A key element of the proposed approach is the reallocation of high-performance computations from immediately prior to or during a flood event to the time interval(s) between major events (Figure 1, blue box). The temporal shift of arduous calculations to times other than the occurrence of floods critically changes the requirements of computational resources: instead of needing large numbers of processing cycles during the flooding event when resources are likely to be limited, one can perform these computations prior to the event and store simulation results.
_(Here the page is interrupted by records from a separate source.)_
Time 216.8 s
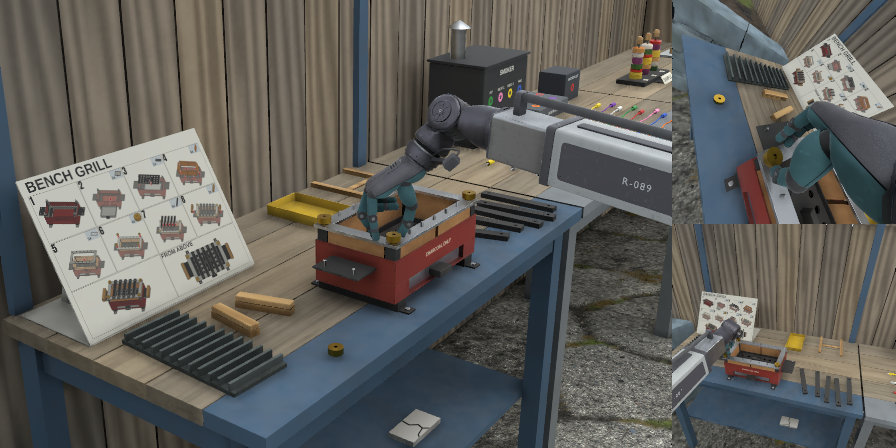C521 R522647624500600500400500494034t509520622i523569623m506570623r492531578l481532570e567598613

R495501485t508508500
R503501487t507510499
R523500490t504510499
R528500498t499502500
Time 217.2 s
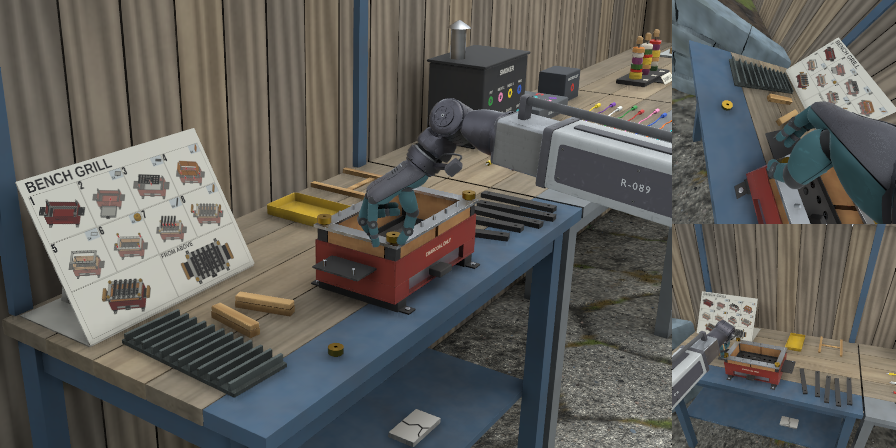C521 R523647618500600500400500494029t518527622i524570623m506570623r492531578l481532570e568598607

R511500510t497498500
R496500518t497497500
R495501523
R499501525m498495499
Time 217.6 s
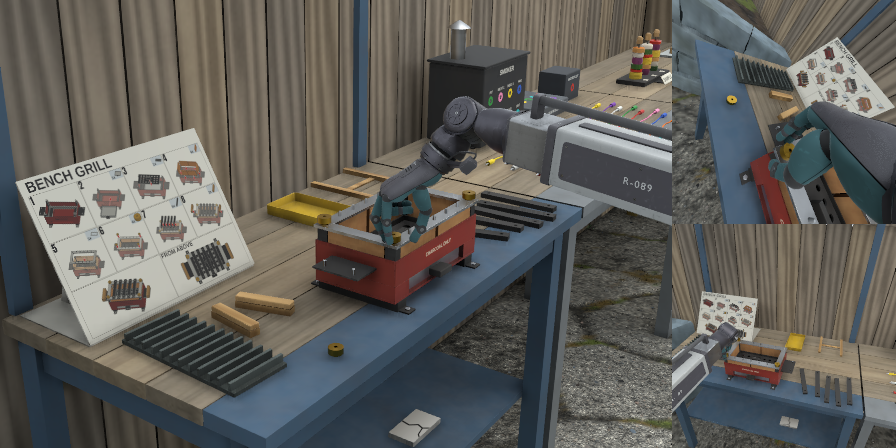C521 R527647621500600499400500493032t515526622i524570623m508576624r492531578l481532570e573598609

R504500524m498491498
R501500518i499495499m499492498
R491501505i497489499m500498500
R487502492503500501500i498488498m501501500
Effectively, the challenge of real-time computational burden is replaced with the problem of data storage to save the constructed surrogates and ensure a straightforward access to their parameters.
We note that there has been gradual percolation of surrogate modeling approaches into the domain of water resource applications (Razavi et al., 2012) but the few relevant studies (Berkhahn et al., 2019; Bermúdez et al., 2019; Kalinina et al., 2020; Zahura et al., 2020) have been so far case-specific and hampered in terms of their ability to provide uncertainty quantification of modeled outputs or parametric inference. The framework independently developed in this research provides a unifying, general platform for real-time flood-forecasting modeling with interpretable quantification of the uncertainty. Our prior work (Dwelle et al., 2019; Sargsyan et al., 2014; Tran et al., 2020) offers proofs of viability of individual elements in Figure 1 as well as specific details relevant to their implementation (omitted in this paper).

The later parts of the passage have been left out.